Rethinking Power for AI Processors

­The continued evolution of artificial intelligence (AI), machine learning (ML), and large language models (LLMs) is fueling a global demand for more sophisticated and power-optimized data centers. Research by Goldman Sachs estimates that data center power demand will grow by 160% by 2030, driven largely by the capacity requirements of these emerging tools. By this same year, the Electric Power Research Institute (EPRI) estimates that data centers could grow to consume up to 9% of the United States’ annual electricity generation, up from 4% of the total load in 2023. And while the recent Deepseek announcements may dampen this consumption projection, typical patterns in technology advancements indicate that these applications’ energy consumption will still trend upwards.

This surge in demand presents significant challenges for data center operators. For one, they are tasked with expanding and upgrading their facilities to meet growing space requirements. They’re also tackling substantial power demands and determining how to efficiently address the heat generated by high-performance hardware. The rapid evolution of graphics processing units (GPUs) used for AI applications only adds to these concerns. 

The numerous unknowns of AI and GPU implementation have data center operators revisiting their power solutions to ensure system reliability and future scalability.

AI Processors and their Unprecedented Hurdles

The global demand for GPUs has grown exponentially in recent years given their key role in training AI models. A Bain & Company report found that if this surge continues at its current rate, demand for GPUs is likely to increase by 30% or more by 2026. They are so critical to AI development that the U.S. has begun to regulate their flow from national manufacturers to international clients.

While higher-power GPUs promise enhanced computing capabilities, they require an immense amount of power to operate. In the data centers they’re used in, this can have downstream impacts on everything from power availability to infrastructure and beyond. Paired with the need for more frequent hardware refreshes and increasingly rapid deployments for AI workloads, the large-scale implementation of high-powered GPUs can present several technical challenges, including:

Unpredictable Peak Pulse and Transient Responses

The peak pulse (or peak power) of a GPU is the maximum amount of power a processor requires to operate at a given point of time. These peaks typically occur during the processor’s initial startup or in the execution of more demanding operations such as running AI or ML algorithms. This peak can range from 1.3 times a GPU’s typical steady state maximum rated power to up to 2 times their typical steady state maximum rated power, especially with the newer GPUs used for AI.

A fast transient response to manage power surges is crucial to maintain reliable operation of GPUs for AI applications, as it directly impacts how fast power is drawn to support real-time calculations.

While peak power surges typically occur for a short period of time, their exact timing and duration is often unknown and difficult to anticipate. This unpredictability adds a layer of complexity to power system design and optimization for servers and rack-level equipment.

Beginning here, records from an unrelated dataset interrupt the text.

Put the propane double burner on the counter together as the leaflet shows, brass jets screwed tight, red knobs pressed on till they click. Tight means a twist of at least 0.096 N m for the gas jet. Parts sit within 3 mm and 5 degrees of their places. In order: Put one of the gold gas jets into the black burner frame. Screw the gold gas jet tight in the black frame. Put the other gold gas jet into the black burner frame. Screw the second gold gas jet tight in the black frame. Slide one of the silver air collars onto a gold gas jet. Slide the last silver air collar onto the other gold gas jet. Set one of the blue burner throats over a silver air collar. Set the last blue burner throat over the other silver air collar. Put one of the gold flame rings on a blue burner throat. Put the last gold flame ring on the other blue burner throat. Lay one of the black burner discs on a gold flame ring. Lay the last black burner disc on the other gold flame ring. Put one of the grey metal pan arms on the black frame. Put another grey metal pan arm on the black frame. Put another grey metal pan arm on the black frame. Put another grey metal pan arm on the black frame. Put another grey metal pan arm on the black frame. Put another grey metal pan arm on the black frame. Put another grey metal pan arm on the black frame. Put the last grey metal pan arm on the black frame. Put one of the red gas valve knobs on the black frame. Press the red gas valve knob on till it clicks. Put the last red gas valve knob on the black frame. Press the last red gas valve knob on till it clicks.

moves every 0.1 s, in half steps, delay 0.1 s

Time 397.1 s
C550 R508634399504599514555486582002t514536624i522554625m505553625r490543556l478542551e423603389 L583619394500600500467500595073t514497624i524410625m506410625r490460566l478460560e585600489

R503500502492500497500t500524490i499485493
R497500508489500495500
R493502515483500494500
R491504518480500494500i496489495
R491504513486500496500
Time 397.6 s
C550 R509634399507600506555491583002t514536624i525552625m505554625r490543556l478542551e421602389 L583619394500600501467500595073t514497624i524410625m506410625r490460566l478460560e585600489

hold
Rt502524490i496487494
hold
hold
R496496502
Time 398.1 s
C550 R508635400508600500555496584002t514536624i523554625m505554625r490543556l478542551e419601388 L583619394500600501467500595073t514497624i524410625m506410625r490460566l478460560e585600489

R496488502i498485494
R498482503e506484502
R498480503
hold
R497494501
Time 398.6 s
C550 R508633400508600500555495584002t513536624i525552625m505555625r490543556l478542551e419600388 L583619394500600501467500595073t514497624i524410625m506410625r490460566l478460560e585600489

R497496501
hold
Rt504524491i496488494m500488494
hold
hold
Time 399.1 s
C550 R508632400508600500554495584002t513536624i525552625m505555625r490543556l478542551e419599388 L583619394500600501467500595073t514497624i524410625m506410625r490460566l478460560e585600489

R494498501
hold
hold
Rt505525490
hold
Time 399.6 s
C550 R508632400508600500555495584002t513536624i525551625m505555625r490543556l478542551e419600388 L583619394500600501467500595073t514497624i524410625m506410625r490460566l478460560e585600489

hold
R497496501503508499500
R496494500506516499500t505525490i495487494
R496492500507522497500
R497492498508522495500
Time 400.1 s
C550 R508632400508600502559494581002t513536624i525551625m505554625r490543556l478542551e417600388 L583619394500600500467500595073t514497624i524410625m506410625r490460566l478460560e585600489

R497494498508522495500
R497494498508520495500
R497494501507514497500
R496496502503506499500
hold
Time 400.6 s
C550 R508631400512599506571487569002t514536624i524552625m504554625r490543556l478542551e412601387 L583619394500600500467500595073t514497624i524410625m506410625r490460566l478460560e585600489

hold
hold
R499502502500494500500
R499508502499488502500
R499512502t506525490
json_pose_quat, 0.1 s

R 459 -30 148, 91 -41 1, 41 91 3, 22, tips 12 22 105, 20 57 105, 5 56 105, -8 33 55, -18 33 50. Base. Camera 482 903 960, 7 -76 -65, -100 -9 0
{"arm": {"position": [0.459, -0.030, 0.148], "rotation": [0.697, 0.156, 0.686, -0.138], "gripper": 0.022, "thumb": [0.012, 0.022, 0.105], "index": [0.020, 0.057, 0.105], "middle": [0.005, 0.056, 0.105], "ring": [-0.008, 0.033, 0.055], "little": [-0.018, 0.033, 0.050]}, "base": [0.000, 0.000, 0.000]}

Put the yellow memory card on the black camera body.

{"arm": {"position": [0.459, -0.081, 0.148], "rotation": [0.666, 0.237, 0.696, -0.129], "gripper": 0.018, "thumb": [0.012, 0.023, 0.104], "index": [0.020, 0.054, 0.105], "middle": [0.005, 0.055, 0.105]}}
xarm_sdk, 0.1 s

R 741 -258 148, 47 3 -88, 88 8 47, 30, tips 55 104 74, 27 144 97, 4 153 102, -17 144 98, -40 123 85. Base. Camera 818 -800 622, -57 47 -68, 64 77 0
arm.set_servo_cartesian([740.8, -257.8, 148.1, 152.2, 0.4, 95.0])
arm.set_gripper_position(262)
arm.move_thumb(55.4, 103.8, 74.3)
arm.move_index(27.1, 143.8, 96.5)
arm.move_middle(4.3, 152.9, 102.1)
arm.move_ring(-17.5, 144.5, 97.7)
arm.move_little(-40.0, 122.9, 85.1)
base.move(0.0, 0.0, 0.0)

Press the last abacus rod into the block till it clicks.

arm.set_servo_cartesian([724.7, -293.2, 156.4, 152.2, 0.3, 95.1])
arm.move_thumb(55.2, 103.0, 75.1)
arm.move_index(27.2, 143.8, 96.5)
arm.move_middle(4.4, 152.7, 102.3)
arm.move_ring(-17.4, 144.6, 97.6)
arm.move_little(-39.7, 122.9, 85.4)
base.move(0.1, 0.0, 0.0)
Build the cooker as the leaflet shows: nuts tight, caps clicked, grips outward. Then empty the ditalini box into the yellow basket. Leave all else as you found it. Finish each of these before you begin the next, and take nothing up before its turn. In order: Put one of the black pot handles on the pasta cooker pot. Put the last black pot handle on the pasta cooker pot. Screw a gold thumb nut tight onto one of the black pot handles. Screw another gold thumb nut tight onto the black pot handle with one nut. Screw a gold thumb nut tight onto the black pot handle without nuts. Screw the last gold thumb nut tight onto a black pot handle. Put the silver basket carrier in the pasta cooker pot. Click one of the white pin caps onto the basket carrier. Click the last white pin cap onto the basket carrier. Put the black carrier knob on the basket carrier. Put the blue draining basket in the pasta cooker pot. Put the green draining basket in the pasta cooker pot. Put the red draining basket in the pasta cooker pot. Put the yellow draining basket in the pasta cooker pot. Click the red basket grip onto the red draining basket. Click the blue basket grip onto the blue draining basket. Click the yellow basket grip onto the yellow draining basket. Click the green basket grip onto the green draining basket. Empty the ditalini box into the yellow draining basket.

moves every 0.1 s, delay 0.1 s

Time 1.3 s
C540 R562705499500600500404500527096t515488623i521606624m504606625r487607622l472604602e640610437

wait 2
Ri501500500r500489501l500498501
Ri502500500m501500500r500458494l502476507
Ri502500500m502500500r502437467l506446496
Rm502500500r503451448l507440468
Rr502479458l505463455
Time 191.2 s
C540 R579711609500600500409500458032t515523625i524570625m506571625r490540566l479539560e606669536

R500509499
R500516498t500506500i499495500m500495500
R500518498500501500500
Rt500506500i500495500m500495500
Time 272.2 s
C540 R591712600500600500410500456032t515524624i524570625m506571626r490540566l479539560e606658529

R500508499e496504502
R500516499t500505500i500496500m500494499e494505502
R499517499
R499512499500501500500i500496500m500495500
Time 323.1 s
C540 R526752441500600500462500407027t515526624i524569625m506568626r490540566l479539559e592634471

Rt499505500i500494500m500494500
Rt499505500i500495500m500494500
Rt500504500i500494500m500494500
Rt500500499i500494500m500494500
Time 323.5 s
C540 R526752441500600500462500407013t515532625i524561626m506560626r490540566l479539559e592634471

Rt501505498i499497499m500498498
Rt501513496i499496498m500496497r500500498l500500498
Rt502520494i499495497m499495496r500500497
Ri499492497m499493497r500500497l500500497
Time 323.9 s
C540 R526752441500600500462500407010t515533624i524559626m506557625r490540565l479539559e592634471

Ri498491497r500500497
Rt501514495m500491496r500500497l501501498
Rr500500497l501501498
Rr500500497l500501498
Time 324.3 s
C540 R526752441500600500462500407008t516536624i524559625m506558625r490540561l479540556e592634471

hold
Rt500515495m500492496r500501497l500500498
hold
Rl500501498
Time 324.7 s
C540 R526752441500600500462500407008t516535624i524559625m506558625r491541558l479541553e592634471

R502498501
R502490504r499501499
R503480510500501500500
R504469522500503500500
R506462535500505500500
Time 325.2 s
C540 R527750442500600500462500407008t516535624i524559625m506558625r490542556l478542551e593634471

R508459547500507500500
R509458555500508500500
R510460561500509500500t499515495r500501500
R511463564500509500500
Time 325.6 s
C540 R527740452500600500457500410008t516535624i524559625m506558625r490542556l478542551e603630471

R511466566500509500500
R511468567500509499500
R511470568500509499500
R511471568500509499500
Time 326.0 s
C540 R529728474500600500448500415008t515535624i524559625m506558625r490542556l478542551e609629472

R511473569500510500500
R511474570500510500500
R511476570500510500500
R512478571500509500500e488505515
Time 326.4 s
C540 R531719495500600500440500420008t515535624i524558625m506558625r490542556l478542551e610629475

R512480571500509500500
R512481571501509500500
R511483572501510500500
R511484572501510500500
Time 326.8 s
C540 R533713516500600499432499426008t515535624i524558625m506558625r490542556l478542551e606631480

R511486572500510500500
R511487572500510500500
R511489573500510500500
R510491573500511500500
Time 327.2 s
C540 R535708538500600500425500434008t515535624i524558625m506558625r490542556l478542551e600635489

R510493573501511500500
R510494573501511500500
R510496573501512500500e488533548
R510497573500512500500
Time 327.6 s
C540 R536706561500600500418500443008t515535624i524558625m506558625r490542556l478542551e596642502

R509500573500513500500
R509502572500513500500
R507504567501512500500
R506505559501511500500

Increased Power Density and Consumption

With modern computing demanding more power, efficiency, and scalability, there is a growing shift to implement higher-voltage IT and power infrastructure to reduce distributed currents and, therefore, efficiency losses (See Figure 1).

Recently, 48V architectures have moved from nice to have to essential for most AI and hyperscale applications, which can average capacities of around 150 kilowatts (kW) per rack. These newer rack configurations consume energy approaching levels seen in high-performance computing and supercomputing, which are typically 250-500kW per rack, and higher-end applications often use even higher voltages in the 400V range. The unpredictability around future power requirements for AI may lead to similar high-voltage architectures in the near future.

As a result, increased computing capacity demands are driving the need for less mainstream power conversion solutions and distribution hardware, impacting many data center operators’ goals of achieving “more power in less space.” The more unique hardware required, the more complex the setup, with expected negative effects on availability, speed of deployment, and reliability. 

Thermal Stress and Heat Management

The increasing power demands of the latest GPUs also introduce thermal challenges for data centers. Every new generation of processor can force a redesign of cooling and power architectures to account for potential overheating. The current AI-driven race to develop more powerful processors accelerates this cycle significantly.

Many of the latest GPUs, like NVIDIA’s H100, exhibit transient response demands that are up to 5x faster than previous generations. This means that systems must be able to efficiently handle these demands without overheating. Heat management is not just a processor-specific problem either. If peak power demands are sustained across multiple processors within a rack at the same time, the busbars—which distribute power within the rack—could overheat and potentially cause catastrophic failures.

Balancing thermal efficiency, cost, and performance in the face of rapid change presents significant challenges for data center operators. Applications that eventually push GPUs to their thermal and power limits will further stress cooling systems, and addressing these thermal issues will become a continuous cycle.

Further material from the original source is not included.